Review: ‘The Mystery of Love & Sex’ at Signature Theatre

Do you want to feel good? Do you want to forget for a couple of hours the political hate speech that’s currently filling the airways, or the vast economic inequality and the rise of a political oligarchy?

Well, do I have the show for you!

Shayna Blass
Jeff Still, Shayna Bliss, Xavier Scott Evans, and Emily Townley. Photo by Margot Schulman.

Bathsheba Doran’s The Mystery of Love & Sex, now playing at Signature Theatre, is just the show for you.

Funny and lively, wonderfully acted and well-paced by Director Stella Powell-Jones, this comedy will make you wish that all the world’s mysteries, sexual or love-based, were more like those brewing in a well-off liberal Jewish family living in the Deep South next to a Christian linguistically-gifted African American young man, who might as well be the son that the family never had.

The troubles this family faces are all so very fixable given the right amount of time and comedy.

Shayna Blass plays Charlotte, a highly sexually repressed college student, born to a bossy New York Jew and a Southern Belle of a Christian, who drinks and smokes too much. Blass’ Charlotte strikes the perfect cord between her character’s unbelievably naive college senior of the 21st century and the sophisticated, happy post-college adult who seems to have it all figured out.

Her parents, Howard and Lucinda, are played magnificently by Jeff Still and Emily Townley.

Still’s Howard is pushy and forward, while still maintaining his likeability, while Townley’s Lucinda not only turns lines that could easily fall flat into explosive belly laughs but also gives her character a desperate resilience to the slings and arrows of upperclass Southern life. She is a joy to watch.

The real star of the show, however, is Xavier Scott Evans as Jonny, Charlotte’s Baptist friend next door. Not only does playwright Doran give his character a fresh, thought-provoking uniqueness but Evans’s portrayal is authentically gawky yet forceful.

We watch his Jonny take on life’s many everyday challenges with a wonderfully vulnerable appeal.

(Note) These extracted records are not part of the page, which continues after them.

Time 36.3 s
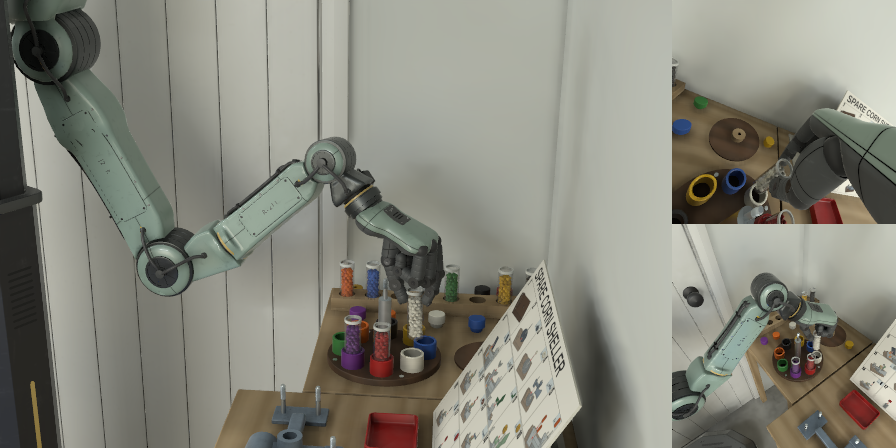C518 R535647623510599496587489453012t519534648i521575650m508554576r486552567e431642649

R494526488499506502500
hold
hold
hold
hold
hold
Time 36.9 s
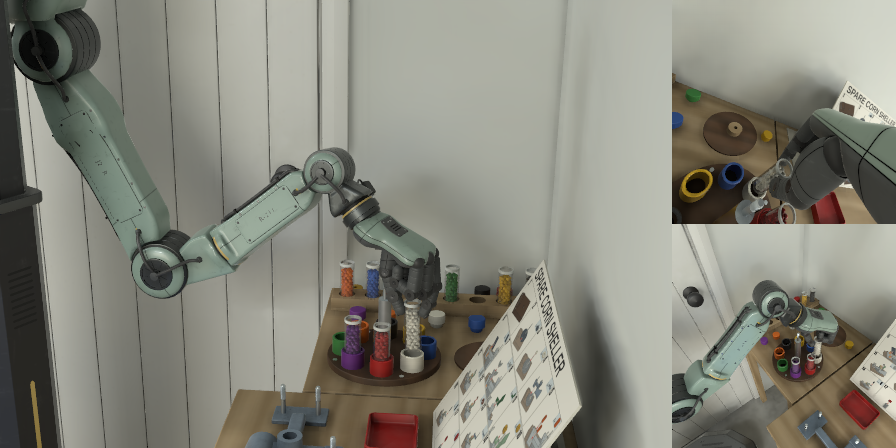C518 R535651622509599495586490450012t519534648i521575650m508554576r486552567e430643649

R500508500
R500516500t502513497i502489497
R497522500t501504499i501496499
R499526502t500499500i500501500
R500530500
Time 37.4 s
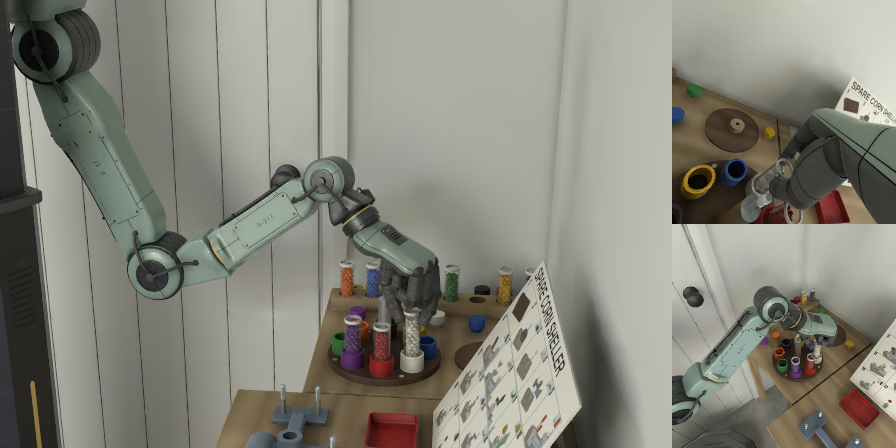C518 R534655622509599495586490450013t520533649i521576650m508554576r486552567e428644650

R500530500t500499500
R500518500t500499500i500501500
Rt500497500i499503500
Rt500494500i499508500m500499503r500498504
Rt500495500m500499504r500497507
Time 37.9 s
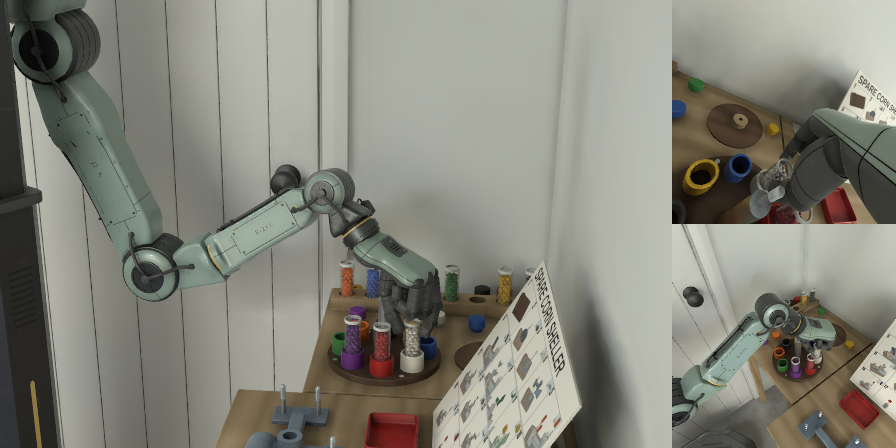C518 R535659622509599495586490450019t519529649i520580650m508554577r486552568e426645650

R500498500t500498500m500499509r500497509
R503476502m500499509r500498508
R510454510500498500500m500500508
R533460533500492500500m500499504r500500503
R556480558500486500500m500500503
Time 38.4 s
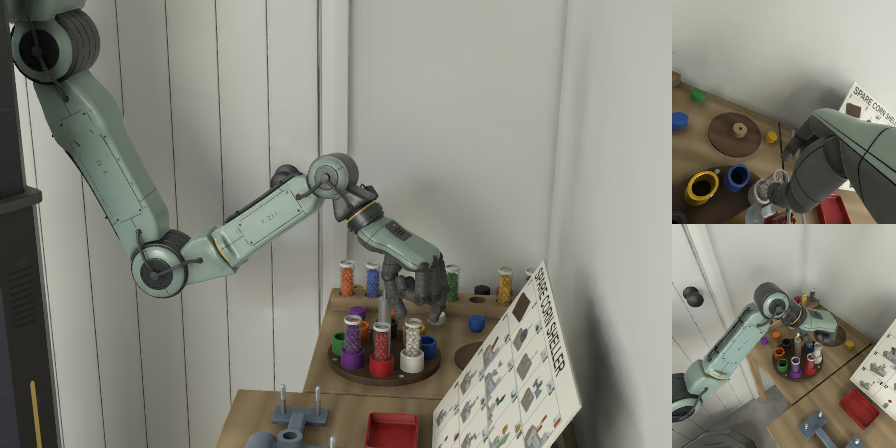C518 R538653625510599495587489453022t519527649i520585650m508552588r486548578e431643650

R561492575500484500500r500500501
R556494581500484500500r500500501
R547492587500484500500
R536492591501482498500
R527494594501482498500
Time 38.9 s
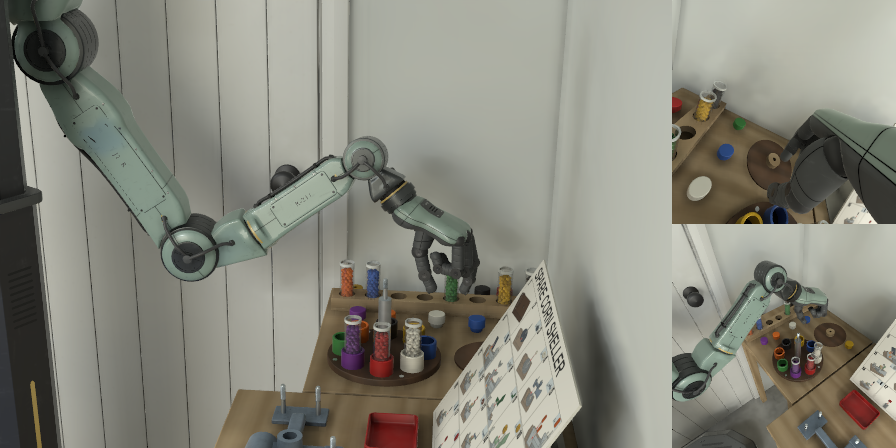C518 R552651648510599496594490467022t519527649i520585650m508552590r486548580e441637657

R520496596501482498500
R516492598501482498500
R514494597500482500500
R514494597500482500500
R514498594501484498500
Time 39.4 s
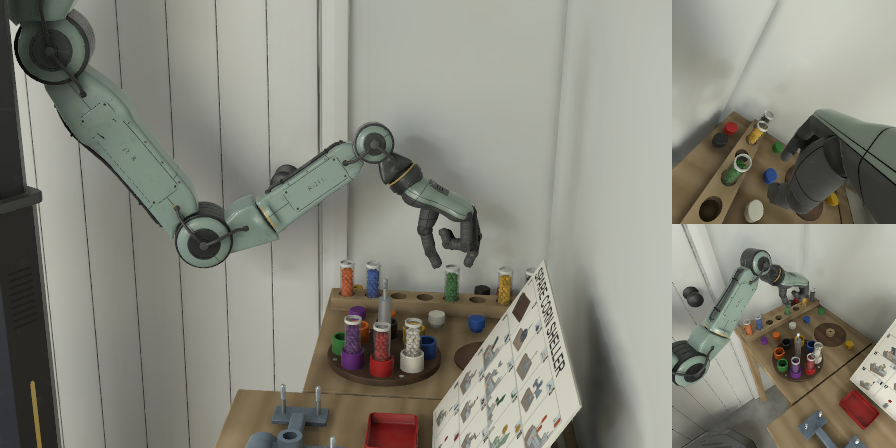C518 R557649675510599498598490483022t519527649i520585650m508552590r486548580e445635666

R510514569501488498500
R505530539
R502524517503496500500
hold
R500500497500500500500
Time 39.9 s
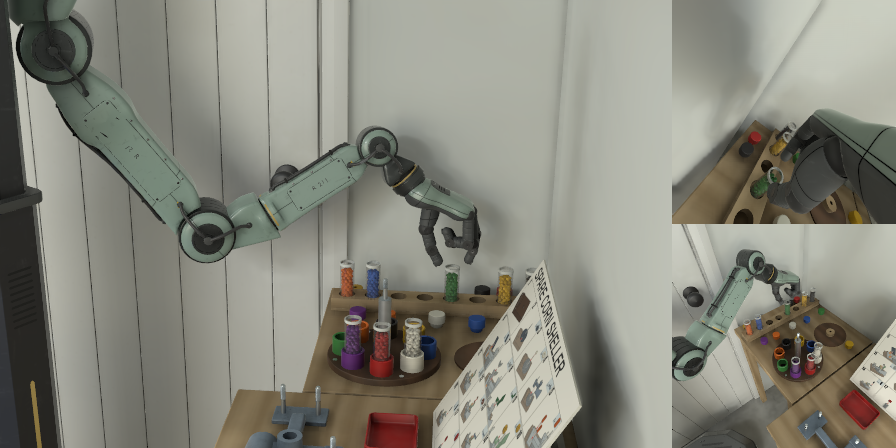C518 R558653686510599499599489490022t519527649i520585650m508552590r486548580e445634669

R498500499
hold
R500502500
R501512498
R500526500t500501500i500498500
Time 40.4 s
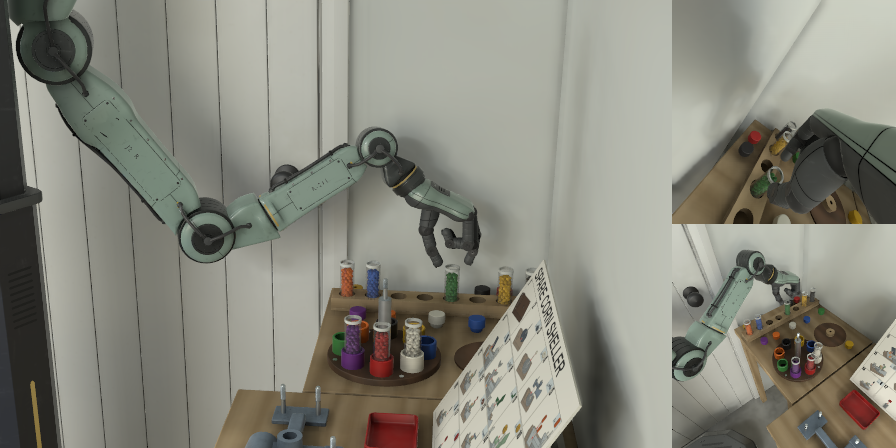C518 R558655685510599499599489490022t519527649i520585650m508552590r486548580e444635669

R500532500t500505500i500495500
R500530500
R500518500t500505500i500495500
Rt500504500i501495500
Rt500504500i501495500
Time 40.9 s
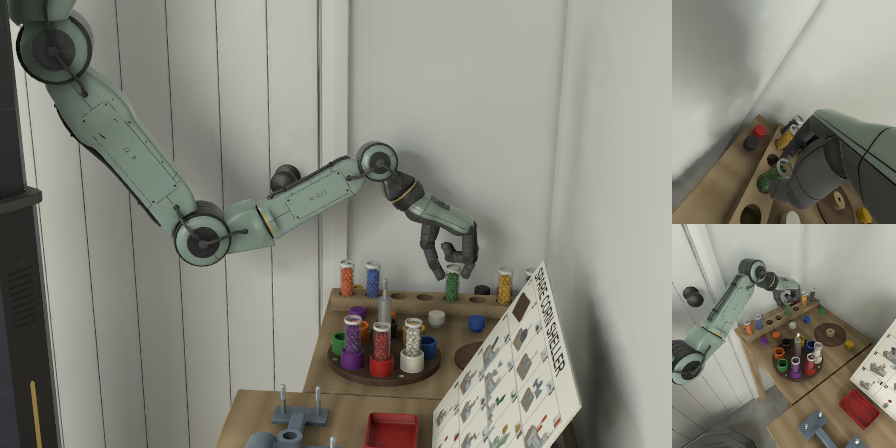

For at the core of Mystery’s story are the psycho-emotional developments of the play’s two protagonists, Charlotte and Jonny. Childhood friends, they begin the play as two college seniors, who are in deep denial about who they are and what they want.

Does Charlotte want to marry Jonny? Or would she prefer to explore desire with a female college classmate with a butch hairdo and for whom she feels a white heat in “her vagina”?

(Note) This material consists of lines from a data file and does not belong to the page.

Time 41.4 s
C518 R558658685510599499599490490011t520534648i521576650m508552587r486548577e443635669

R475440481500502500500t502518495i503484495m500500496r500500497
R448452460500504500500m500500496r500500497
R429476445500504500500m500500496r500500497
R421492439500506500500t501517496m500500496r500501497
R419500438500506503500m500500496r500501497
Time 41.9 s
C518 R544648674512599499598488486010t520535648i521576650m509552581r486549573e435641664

Is Jonny, on the other hand, the passionate Christian he claims to be or is he a homosexual with a celibate’s face who find Christianity a welcome excuse for not having “to there”?

Fortunately, the play does not rest on the mystery of how these questions will be answered; for even though Doran skillfully keeps the play’s plot full of surprises and clever turns-of-phrase, she does not venture into the emotional complexity these life dichotomies might present.  You’ll find no tragedy here in the Kingdom of Sex and Love, except maybe in the backstory.

By the time the play ends (no spoiler alert here) Charlotte and Jonny are two successful young adults without a problem in the world.

Signature presents The Mystery of Love & Sex in the Max, in a thrust, and in the “max”, so to speak: as in as soon as you walk into the theatre you’ll be taken by the space’s openness.

The design team has done a fabulous job both conceptualizing and managing the story’s multiple locales over a five-year period.

Scenic Designer James Kronzer keeps the space essential yet varied. Aided by Lighting Designer Jesse Belsky, the play’s actions shifts between different types of interiors before finally venturing outside during Act II.

Costume Designer Asta Bennie Hostetter zeros in on the present and keeps everyone looking sharp, except of course when Charlotte and Jonny are playing “Bohmes” during their college years.

Shayna Blass and Xavier Scott Evans. Photo by Margot Schulman.
Shayna Blass and Xavier Scott Evans. Photo by Margot Schulman.

James Bigbee Garver’s Sound Design and Music Remix support the shifting moods of the play even as they help with the scene changes.

To be sure, the lighted hearted fun of The Mystery of Love & Sex will challenge the slightly bigoted, or even the rabbinical, as when Howard’s Father, played by David A. Schmidt, steps into his son’s backyard to find a tall, naked black man standing before his granddaughter. He flees the scene in a fluster, but what right-minded human being wouldn’t, right?

And such a challenge, given that most of humanity is at least slightly bigoted about someone or some group, will leave this Mystery resounding in your head; but only in a pleasant way.

No trauma. No guilt. No pain. Only a curious wonder: might all mysteries be so pleasantly concluded and so thoroughly free of all complications.

Running Time: 2 hours and 30 minutes, including an intermission.